I have a few math questions I made them just like my actual problems so that I can go through the steps you have went through to answer my own problems...Again THESE ARE NOT THE REAL PROBLEMS JUST EXAMPLES LIKE MINE WITH DIFFERENT NUMBERS. I don't know how to complete these problems so I made up some to learn how to do my actual problems.

I am unsure how to make a radical sign with the keyboard so I am using a question mark in its place.

(2?5-?28)(?28+4?5)
(?3+2?5)^2
(3?7-6?2)(7?7+?2)
(4x?y+2)(4x?y-?2)
(6?2-5?5)(3?2+2?5)
Thank you for helping.

For √, type in

& r a d i c ;
but without the intervening spaces.

I will solve the first one:
Use the FOIL rule
(2√5-√28)(√28+4√5)
=(2√5-2√7)(2√7+4√5)
=4(√5-√7)(√7+2√5)
=4(10-7-√5√7)
=12-4√5√7

To solve these problems, we'll need to know how to simplify expressions involving radicals. Let's go through each problem step by step and explain the process.

1) (2√5 - √28)(-√28 + 4√5):
To simplify this expression, we can use the distributive property, just like with regular algebra. We multiply the terms inside the first parentheses by both terms inside the second parentheses, and then combine like terms.
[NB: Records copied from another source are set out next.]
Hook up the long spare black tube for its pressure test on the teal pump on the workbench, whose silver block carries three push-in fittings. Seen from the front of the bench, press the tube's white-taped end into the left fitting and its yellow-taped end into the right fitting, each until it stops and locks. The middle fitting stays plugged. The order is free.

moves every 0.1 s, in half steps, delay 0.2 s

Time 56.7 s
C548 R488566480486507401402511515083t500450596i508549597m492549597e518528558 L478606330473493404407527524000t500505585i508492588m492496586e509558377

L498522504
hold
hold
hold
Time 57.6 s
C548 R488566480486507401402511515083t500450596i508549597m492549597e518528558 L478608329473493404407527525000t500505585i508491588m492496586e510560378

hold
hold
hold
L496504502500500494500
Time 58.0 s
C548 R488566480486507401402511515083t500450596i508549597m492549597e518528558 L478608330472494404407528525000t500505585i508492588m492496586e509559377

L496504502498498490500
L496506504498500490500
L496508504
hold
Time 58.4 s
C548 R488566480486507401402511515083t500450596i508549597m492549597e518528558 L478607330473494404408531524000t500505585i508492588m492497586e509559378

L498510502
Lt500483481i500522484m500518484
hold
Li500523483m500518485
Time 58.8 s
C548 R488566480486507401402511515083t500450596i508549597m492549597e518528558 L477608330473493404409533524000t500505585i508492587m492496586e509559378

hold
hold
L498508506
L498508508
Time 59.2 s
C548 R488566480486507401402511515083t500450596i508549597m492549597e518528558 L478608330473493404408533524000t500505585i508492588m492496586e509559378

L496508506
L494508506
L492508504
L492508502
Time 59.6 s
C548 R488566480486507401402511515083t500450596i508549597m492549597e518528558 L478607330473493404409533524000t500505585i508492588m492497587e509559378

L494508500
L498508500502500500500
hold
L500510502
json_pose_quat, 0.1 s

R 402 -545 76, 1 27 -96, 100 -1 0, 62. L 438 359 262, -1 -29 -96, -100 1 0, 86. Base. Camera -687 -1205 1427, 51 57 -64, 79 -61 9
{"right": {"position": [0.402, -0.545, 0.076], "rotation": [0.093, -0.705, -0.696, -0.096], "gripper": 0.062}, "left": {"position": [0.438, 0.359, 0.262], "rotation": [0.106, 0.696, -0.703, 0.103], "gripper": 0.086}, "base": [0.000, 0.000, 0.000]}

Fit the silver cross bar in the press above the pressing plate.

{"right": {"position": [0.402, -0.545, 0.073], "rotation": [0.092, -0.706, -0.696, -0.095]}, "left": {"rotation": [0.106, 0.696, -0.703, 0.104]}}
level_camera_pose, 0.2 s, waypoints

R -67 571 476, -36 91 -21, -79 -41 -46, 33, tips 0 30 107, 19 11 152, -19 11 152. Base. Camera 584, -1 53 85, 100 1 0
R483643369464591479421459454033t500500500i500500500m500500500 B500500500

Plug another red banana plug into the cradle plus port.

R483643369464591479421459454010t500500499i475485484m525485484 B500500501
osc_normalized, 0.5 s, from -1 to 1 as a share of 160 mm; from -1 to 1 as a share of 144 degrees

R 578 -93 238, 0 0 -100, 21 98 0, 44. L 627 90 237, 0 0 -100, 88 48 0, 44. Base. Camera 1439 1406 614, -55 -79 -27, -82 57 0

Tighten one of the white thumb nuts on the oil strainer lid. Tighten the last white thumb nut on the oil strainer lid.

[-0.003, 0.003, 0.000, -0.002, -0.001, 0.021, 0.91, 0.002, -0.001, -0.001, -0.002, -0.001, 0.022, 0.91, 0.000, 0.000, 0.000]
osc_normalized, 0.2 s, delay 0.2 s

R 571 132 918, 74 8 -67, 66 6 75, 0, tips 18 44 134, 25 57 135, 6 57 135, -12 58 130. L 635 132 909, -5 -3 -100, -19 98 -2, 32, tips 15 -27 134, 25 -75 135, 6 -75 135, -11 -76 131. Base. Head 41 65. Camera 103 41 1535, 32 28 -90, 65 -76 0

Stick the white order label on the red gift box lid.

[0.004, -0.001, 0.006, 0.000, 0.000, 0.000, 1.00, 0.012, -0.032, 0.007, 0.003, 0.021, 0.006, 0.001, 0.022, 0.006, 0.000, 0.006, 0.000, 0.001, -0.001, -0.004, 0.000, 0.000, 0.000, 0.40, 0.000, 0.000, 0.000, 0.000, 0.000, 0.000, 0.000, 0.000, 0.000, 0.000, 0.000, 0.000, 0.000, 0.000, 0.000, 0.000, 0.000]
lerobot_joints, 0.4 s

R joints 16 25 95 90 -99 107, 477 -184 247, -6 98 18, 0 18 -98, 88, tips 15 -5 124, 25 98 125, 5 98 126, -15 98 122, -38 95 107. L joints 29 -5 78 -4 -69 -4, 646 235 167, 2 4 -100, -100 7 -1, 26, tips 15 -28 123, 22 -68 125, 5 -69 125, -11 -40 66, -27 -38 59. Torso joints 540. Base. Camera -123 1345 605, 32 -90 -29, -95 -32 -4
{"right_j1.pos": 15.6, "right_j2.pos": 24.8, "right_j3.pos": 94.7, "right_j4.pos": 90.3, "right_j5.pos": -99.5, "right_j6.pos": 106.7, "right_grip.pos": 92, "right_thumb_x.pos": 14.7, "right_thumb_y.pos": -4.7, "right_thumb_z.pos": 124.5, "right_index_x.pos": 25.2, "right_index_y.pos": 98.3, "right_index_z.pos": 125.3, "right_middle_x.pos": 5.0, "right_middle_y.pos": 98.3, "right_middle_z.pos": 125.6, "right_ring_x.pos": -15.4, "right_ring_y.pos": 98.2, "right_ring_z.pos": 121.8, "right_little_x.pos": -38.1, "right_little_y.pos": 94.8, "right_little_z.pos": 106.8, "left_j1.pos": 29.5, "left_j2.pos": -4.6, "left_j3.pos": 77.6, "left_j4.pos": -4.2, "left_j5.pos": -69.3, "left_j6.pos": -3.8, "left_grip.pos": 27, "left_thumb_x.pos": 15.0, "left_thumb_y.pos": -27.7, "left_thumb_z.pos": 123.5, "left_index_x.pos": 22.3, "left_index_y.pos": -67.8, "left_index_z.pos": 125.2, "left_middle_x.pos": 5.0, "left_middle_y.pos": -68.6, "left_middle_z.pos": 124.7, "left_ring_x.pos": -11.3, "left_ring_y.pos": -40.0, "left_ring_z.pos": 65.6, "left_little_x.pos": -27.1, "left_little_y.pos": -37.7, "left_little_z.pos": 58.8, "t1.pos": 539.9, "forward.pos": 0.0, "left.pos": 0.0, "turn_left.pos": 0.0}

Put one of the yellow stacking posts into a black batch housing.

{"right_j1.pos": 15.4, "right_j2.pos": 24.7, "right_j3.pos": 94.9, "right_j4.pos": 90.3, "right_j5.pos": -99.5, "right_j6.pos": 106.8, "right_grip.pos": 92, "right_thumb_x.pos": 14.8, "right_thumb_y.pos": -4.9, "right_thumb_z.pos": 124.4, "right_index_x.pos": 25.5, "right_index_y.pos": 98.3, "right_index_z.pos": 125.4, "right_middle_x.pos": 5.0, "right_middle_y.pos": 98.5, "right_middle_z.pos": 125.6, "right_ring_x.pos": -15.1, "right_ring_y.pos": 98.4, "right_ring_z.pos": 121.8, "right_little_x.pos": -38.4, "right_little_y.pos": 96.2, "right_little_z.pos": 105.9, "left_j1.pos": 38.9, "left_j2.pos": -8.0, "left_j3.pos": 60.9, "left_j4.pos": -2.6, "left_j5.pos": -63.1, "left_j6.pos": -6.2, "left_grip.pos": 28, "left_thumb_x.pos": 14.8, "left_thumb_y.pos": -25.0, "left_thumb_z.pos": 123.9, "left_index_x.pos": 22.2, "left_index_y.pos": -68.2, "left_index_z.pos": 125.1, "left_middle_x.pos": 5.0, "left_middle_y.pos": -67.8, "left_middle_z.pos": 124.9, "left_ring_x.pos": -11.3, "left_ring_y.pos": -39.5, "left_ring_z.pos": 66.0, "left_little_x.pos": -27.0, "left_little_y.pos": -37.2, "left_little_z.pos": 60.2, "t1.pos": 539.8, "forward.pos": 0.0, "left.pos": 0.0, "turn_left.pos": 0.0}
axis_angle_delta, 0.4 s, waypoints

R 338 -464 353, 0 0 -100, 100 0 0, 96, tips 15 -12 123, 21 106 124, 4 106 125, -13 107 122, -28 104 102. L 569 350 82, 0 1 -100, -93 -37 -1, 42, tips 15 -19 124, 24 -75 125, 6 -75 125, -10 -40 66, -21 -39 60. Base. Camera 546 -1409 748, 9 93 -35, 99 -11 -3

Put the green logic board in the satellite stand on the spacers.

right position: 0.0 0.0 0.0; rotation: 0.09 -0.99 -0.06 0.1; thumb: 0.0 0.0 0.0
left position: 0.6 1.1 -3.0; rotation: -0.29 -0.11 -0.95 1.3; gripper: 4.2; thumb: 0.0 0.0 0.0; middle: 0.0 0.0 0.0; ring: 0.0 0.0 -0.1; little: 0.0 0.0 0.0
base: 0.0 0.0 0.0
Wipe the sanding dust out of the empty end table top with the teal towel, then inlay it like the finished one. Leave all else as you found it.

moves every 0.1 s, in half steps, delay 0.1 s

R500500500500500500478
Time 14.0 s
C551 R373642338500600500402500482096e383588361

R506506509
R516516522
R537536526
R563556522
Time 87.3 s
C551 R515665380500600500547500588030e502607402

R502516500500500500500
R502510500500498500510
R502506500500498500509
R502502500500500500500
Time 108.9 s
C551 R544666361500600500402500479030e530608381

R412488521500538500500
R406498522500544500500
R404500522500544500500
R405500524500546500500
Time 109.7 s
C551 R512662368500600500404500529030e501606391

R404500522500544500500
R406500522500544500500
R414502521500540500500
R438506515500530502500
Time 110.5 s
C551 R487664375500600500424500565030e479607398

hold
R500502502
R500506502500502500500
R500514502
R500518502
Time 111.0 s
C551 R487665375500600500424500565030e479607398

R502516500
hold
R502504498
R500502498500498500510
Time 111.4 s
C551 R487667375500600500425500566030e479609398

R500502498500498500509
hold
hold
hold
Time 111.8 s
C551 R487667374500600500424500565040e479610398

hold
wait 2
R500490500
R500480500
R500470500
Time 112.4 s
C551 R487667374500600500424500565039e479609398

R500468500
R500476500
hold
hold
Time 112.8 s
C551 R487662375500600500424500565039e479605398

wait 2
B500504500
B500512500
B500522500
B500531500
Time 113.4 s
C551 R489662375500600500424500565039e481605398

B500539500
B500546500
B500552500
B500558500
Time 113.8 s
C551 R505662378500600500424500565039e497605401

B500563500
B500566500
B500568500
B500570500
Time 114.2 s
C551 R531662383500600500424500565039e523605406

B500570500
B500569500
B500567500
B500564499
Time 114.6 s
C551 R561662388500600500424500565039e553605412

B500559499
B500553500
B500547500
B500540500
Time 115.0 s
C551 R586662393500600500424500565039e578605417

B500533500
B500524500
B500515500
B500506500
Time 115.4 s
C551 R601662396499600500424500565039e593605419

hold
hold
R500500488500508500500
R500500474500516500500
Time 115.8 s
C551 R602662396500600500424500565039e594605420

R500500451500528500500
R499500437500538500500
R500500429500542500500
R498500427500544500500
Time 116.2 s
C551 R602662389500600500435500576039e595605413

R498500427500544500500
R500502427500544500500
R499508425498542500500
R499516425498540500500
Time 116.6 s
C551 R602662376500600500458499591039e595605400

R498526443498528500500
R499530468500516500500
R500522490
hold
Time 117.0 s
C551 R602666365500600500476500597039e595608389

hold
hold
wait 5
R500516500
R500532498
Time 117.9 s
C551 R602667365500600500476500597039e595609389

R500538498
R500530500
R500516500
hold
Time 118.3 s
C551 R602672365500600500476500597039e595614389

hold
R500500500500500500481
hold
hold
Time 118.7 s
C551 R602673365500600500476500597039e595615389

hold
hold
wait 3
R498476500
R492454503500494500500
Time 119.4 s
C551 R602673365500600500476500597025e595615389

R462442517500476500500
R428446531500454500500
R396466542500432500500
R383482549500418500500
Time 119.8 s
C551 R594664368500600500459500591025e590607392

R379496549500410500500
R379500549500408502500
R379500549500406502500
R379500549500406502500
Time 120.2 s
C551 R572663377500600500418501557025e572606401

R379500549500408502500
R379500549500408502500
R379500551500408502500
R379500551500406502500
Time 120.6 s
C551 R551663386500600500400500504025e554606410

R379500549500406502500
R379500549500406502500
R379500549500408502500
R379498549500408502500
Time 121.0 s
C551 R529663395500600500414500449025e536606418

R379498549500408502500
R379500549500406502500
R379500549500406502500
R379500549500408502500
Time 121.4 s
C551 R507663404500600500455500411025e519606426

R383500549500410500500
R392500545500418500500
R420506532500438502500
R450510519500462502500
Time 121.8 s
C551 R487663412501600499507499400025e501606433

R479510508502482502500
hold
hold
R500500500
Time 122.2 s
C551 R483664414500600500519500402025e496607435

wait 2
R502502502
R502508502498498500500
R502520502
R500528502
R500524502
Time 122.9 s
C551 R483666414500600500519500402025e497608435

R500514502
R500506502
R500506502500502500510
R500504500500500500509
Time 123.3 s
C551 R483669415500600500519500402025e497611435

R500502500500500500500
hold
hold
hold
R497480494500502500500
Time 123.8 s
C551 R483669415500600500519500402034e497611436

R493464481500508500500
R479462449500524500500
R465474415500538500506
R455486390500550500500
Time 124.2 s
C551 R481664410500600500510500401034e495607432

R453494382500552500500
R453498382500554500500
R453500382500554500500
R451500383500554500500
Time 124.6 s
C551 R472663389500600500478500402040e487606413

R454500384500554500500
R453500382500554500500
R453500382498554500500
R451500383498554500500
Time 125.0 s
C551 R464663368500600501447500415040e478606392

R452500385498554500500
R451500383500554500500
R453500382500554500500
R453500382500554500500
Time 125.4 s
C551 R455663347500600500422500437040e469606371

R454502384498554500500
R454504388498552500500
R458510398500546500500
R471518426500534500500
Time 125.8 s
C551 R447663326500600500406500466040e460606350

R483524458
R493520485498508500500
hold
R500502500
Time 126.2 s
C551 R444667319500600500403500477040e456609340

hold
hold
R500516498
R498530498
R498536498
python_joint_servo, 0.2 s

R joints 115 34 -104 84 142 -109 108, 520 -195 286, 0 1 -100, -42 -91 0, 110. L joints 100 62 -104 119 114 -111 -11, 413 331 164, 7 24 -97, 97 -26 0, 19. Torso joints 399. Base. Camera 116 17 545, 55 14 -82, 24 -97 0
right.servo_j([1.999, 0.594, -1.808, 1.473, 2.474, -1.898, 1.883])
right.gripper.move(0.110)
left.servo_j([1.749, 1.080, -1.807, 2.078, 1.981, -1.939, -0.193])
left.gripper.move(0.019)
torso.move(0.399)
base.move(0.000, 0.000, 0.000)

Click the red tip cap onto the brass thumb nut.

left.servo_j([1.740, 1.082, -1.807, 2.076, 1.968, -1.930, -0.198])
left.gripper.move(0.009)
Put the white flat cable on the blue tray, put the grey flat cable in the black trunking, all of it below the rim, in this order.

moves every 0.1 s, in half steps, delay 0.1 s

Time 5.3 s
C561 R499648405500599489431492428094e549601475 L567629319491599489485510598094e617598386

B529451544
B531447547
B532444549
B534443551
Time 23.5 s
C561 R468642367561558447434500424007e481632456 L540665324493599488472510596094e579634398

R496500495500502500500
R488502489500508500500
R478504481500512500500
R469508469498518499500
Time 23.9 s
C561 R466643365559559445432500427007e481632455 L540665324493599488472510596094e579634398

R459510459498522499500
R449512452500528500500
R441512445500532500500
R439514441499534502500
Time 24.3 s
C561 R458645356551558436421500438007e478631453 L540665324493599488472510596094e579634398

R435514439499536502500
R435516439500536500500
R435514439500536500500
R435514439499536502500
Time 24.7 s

First, let's simplify the radicals within the parentheses:
√28 can be simplified as 2√7 since 28 can be factored as 2 * 2 * 7.

Now, we can rewrite the expression:
(2√5 - 2√7)(-2√7 + 4√5)

Next, we'll use the distributive property to multiply the terms within the parentheses:
= (2√5 * -2√7) + (2√5 * 4√5) + (-2√7 * -2√7) + (-2√7 * 4√5)

Simplifying each term:
= -4√35 + 8√25 + 4√49 - 8√35

Simplifying further:
= 8√25 - 4√35 - 8√35 + 4√49

= 8(5) - 4√35 - 8√35 + 4(7)

= 40 - 4√35 - 8√35 + 28

= 68 - 12√35

So, the simplified expression is 68 - 12√35.

2) (√3 + 2√5)^2:
To simplify this expression, we'll use the exponent property: (a + b)^2 = a^2 + 2ab + b^2.

Applying the formula:
(√3 + 2√5)^2 = (√3)^2 + 2(√3)(2√5) + (2√5)^2

Simplifying each term:
= 3 + 2(2)(√3)(√5) + 4(5)

= 3 + 4√15 + 20

= 23 + 4√15

So, the simplified expression is 23 + 4√15.

3) (3√7 - 6√2)(7√7 + √2):
Again, we'll use the distributive property to multiply the terms within the parentheses.

Simplifying the radicals within the parentheses:
√2 cannot be simplified any further.

Rewriting the expression:
(3√7 - 6√2)(7√7 + √2)

Multiplying the terms within the parentheses:
= (3√7 * 7√7) + (3√7 * √2) + (-6√2 * 7√7) + (-6√2 * √2)

Simplifying each term:
= 21√49 + 3√14 - 42√14 - 6(2)

= 21(7) + 3√14 - 42√14 - 12

= 147 - 39√14

So, the simplified expression is 147 - 39√14.

4) (4x√y + 2)(4x√y - √2):
Again, we'll use the distributive property to multiply the terms within the parentheses.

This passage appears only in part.